Les typographies exclusives du Musée Picasso Paris

Le dessin de la lettre
« La typographie est la forme solide du langage ». Son dessin exprime la notion de contraste et de famille. Contraste tout d’abord, car ces caractères sont volontairement dénués de courbes mais leurs facettes reconstituent l’impression de rondeur. Famille ensuite, car les formes qui se retrouvent dans toutes les variantes typographiques sont simplifiées, dénudées, réduites à leur squelette. Les caractères conservent toutefois leurs qualités de lisibilité dans les petits corps, et permettent de composer des titres puissants pour une utilisation à grande échelle. Nous jouons avec « la perception toujours changeante que l’on a en regardant les choses, l’acte de voir, comme le disait Einstein [au sujet de Picasso] ». C’est en outre une écriture radicale, à contre-courant de certains canons : les « pièges à encre » — traduction littérale de l’anglais ink trap, — habituellement prévus pour une utilisation à de très petits corps, sont ici proéminents. Cette particularité du dessin de lettre, à l’origine fonctionnelle, est réinterprétée et devient un ornement exubérant. Picasso savait dessiner selon les canons, mais a choisi de ne pas toujours le faire.

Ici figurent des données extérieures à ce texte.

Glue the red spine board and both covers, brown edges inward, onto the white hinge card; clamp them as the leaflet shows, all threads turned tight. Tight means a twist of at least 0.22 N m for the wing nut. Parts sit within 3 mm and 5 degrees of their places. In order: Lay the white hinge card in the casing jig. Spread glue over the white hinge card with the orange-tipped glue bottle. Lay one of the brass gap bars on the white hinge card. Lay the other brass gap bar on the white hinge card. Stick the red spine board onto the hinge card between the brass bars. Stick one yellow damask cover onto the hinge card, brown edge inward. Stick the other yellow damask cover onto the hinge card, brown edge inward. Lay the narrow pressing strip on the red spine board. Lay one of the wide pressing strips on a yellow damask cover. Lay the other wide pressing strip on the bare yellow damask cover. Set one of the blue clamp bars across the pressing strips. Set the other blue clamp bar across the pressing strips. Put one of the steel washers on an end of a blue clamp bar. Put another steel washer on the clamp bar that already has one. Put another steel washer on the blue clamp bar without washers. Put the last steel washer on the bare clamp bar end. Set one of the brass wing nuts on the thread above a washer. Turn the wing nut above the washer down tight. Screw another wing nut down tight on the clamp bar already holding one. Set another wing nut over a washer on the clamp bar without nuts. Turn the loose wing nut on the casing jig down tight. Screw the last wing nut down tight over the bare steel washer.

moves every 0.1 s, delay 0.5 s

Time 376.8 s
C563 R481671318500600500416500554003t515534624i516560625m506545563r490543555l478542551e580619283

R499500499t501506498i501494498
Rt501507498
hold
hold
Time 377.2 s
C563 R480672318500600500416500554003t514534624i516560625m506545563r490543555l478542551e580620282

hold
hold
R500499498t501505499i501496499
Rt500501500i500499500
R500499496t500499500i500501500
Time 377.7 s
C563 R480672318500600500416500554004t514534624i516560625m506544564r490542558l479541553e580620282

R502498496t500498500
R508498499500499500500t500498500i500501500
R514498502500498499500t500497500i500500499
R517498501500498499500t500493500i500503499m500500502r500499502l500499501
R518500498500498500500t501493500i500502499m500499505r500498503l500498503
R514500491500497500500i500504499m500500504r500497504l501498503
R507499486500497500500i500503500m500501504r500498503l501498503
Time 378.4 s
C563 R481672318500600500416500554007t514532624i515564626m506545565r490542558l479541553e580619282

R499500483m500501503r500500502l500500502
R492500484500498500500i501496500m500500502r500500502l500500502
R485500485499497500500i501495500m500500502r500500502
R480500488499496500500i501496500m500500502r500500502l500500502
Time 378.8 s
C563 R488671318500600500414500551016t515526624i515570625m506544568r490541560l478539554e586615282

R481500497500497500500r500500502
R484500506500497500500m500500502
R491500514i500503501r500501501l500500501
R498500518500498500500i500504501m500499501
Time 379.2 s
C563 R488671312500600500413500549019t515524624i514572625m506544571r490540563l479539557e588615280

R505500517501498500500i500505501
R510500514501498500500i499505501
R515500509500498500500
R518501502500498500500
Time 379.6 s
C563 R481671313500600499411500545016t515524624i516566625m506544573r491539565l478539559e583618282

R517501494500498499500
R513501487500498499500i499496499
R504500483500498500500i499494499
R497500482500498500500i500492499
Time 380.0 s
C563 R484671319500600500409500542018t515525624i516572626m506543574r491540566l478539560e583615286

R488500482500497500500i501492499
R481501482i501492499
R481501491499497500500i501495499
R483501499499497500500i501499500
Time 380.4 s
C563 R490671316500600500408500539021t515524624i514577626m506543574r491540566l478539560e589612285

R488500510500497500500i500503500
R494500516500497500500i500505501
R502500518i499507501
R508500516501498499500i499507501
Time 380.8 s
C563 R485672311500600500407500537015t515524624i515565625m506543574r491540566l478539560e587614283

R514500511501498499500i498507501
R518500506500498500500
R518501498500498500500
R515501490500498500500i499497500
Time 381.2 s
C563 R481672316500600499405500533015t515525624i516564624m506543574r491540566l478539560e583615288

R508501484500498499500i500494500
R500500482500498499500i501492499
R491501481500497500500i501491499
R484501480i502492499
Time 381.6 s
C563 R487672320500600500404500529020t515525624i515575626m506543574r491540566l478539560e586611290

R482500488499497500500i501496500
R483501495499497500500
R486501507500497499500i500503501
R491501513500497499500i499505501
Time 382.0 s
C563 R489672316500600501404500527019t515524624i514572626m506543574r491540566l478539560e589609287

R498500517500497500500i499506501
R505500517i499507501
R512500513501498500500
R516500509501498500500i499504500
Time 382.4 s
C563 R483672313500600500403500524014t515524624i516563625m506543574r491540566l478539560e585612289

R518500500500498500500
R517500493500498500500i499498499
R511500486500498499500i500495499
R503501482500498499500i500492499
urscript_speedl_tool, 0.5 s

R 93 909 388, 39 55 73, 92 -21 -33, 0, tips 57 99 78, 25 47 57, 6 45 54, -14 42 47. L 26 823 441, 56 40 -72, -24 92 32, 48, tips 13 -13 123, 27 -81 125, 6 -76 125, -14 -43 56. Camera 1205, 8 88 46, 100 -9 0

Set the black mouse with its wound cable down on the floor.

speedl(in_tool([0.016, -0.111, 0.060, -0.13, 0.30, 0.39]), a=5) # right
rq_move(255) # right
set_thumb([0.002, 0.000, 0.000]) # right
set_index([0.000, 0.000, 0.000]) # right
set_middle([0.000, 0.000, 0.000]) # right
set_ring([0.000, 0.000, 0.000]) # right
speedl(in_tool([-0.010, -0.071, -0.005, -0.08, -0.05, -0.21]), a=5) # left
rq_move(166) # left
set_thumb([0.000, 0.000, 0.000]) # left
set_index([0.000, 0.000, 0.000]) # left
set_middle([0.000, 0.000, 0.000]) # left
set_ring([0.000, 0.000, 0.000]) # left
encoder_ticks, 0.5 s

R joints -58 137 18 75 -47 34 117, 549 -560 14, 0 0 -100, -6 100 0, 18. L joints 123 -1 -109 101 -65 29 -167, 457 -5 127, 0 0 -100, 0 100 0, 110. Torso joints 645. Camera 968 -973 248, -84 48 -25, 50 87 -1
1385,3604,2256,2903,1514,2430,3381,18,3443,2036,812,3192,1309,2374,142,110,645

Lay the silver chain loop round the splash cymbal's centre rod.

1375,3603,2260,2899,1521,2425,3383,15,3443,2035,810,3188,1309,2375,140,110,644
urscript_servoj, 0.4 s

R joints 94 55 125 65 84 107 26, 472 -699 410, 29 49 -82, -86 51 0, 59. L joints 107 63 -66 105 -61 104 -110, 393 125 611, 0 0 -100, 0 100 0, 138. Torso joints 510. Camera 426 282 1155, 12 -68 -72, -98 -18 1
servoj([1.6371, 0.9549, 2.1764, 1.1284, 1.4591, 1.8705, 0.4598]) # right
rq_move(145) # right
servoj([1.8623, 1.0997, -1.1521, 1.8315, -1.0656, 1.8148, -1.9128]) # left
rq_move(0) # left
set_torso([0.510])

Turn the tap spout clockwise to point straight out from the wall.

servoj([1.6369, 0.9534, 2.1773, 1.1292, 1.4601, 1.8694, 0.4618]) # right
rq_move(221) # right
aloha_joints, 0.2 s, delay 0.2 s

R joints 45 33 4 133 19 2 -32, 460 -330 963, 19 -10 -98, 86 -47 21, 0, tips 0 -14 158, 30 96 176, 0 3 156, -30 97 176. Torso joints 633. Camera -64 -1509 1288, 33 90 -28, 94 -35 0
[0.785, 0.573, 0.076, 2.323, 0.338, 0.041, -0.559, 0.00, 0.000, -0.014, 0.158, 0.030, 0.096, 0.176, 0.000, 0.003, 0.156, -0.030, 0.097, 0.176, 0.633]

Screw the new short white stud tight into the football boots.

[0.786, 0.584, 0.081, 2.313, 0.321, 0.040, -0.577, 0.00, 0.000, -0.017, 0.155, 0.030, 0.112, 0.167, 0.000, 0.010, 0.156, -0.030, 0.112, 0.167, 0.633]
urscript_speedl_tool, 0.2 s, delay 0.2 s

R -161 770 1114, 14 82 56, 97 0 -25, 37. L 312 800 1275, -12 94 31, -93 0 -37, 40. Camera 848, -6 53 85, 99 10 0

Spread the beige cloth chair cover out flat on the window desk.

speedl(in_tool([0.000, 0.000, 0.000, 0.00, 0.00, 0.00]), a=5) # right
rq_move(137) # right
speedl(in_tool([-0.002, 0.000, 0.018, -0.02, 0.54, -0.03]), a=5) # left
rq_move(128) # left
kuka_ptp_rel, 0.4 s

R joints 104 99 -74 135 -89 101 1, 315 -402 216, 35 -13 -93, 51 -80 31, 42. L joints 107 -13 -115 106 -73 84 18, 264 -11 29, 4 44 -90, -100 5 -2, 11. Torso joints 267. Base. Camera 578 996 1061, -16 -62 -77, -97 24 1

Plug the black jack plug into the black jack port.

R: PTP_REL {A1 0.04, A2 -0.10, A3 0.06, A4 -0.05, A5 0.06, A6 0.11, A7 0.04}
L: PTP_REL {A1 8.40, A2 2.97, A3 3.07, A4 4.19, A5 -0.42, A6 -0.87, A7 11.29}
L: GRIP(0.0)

Les familles de caractères
Deux familles de caractères — déclinées en 6 versions pour l’esquisse —définissent le langage de notre proposition : Alphabet Serif (regular, regular italique), Alphabet Sans Serif (light, regular, bold) complété d’une version Titrage (bold). L’œuvre de Pablo Picasso s’est continuellement nourrie d’allers-retours et de réécritures ; il en est de même pour la palette typographique proposée qui mélange plusieurs grandes époques de l’histoire de la typographie. Le caractère à empattements est inspiré des créations contemporaines de Vélasquez, alors que sa version sans empattements est proche des linéales utilisées par les Avant-gardes, en une réinterprétation libre, notamment dans sa version Titrage, qui mélange signes primitifs et contemporains. Tous les caractères sont interchangeables au sein d’un texte : leur design est dit « compatible » car il n’est pas nécessaire d’ajuster les tailles pour les mélanger. Ils sont construits selon les mêmes proportions et leur variété permet non seulement aux graphistes aventureux de composer avec une grande liberté tout en conservant les principes de la charte graphique, mais également au personnel du musée de l’utiliser dans leurs documents. Du cartel au site web et du carton d’invitation à la papeterie, la typographie règle d’emblée les questions de déploiement de l'identité et du maintien de la cohérence. Les polices de caractères sont suffisamment « sages » et fonctionnelles pour éviter qu’une lassitude ne s’installe, et suffisamment singulières pour être identifiantes.

Leur utilisation
Des règles d’usage de la typographie peuvent être mises en place pour structurer et hiérarchiser l’information en profitant pleinement des variantes de style : capitale, bas-de-casse, italique, bold. Nous en présentons quelques possibilités dans les mises en situations.

L'esquisse typographique présentée pour ce concours a, depuis, été redessinée, ajustée et proposée à la vente chez Production type, sous le nom de Minotaur.